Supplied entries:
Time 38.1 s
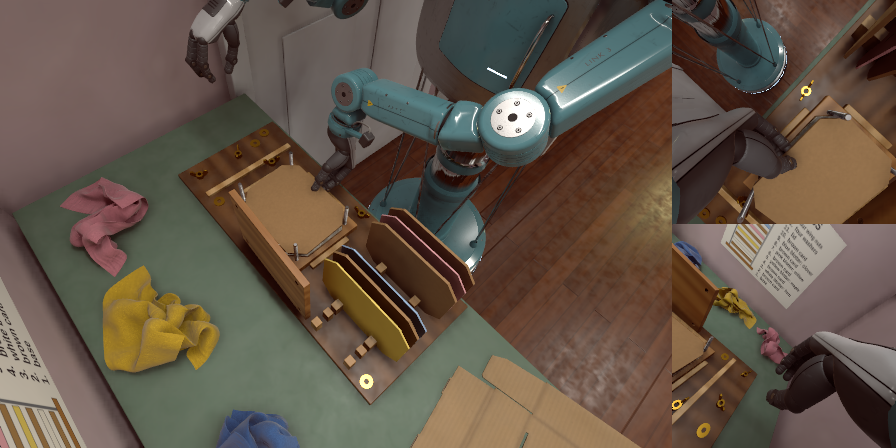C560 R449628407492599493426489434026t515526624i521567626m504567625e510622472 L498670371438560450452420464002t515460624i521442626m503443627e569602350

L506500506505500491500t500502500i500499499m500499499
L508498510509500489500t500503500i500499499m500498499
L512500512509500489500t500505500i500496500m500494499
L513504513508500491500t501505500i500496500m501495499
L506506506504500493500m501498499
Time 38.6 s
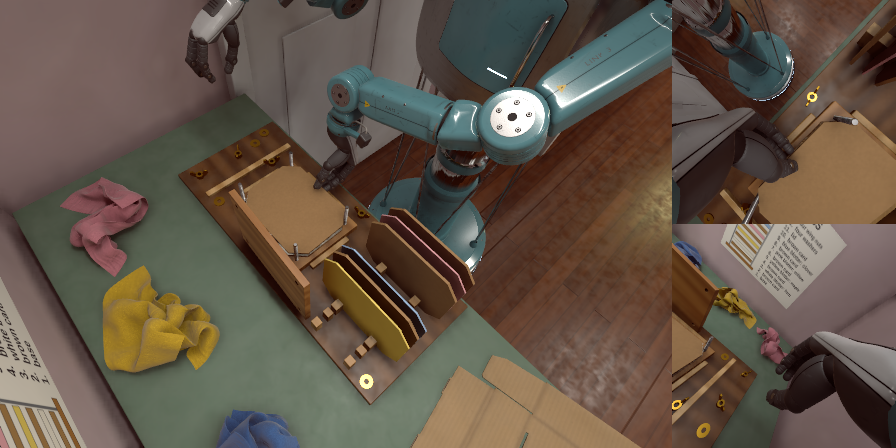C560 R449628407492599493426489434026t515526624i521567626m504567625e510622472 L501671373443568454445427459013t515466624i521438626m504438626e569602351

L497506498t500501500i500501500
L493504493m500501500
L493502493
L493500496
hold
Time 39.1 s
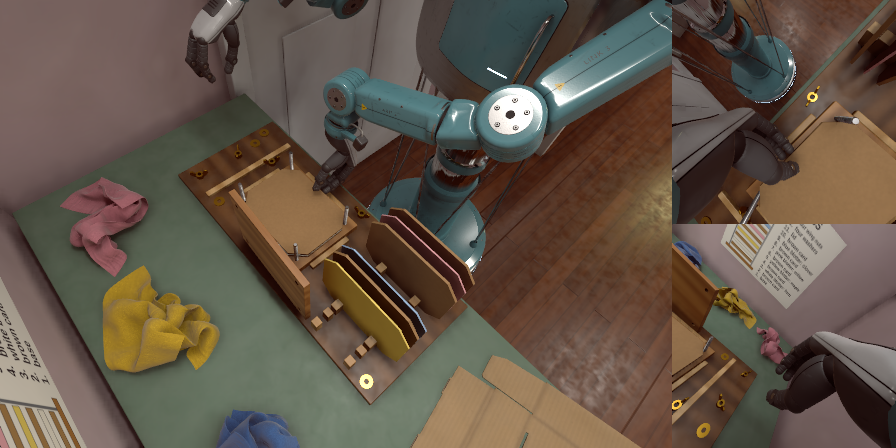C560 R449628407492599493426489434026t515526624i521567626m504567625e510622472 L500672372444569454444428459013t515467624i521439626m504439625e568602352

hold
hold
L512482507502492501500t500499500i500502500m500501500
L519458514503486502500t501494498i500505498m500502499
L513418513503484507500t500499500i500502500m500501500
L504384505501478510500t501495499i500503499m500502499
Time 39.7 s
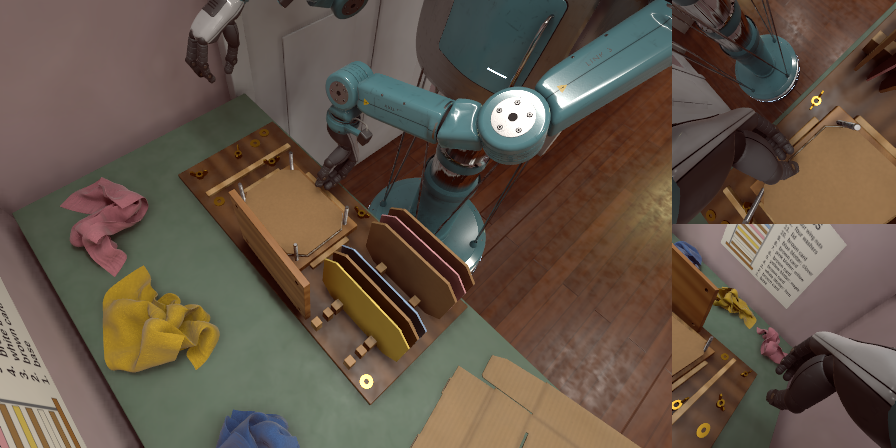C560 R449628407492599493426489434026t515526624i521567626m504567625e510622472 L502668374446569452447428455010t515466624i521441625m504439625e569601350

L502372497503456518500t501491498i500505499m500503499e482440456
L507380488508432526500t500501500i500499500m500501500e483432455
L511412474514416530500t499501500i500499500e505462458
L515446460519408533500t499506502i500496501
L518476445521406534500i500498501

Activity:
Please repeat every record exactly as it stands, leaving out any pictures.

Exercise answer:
Time 38.1 s
C560 R449628407492599493426489434026t515526624i521567626m504567625e510622472 L498670371438560450452420464002t515460624i521442626m503443627e569602350

L506500506505500491500t500502500i500499499m500499499
L508498510509500489500t500503500i500499499m500498499
L512500512509500489500t500505500i500496500m500494499
L513504513508500491500t501505500i500496500m501495499
L506506506504500493500m501498499
Time 38.6 s
C560 R449628407492599493426489434026t515526624i521567626m504567625e510622472 L501671373443568454445427459013t515466624i521438626m504438626e569602351

L497506498t500501500i500501500
L493504493m500501500
L493502493
L493500496
hold
Time 39.1 s
C560 R449628407492599493426489434026t515526624i521567626m504567625e510622472 L500672372444569454444428459013t515467624i521439626m504439625e568602352

hold
hold
L512482507502492501500t500499500i500502500m500501500
L519458514503486502500t501494498i500505498m500502499
L513418513503484507500t500499500i500502500m500501500
L504384505501478510500t501495499i500503499m500502499
Time 39.7 s
C560 R449628407492599493426489434026t515526624i521567626m504567625e510622472 L502668374446569452447428455010t515466624i521441625m504439625e569601350

L502372497503456518500t501491498i500505499m500503499e482440456
L507380488508432526500t500501500i500499500m500501500e483432455
L511412474514416530500t499501500i500499500e505462458
L515446460519408533500t499506502i500496501
L518476445521406534500i500498501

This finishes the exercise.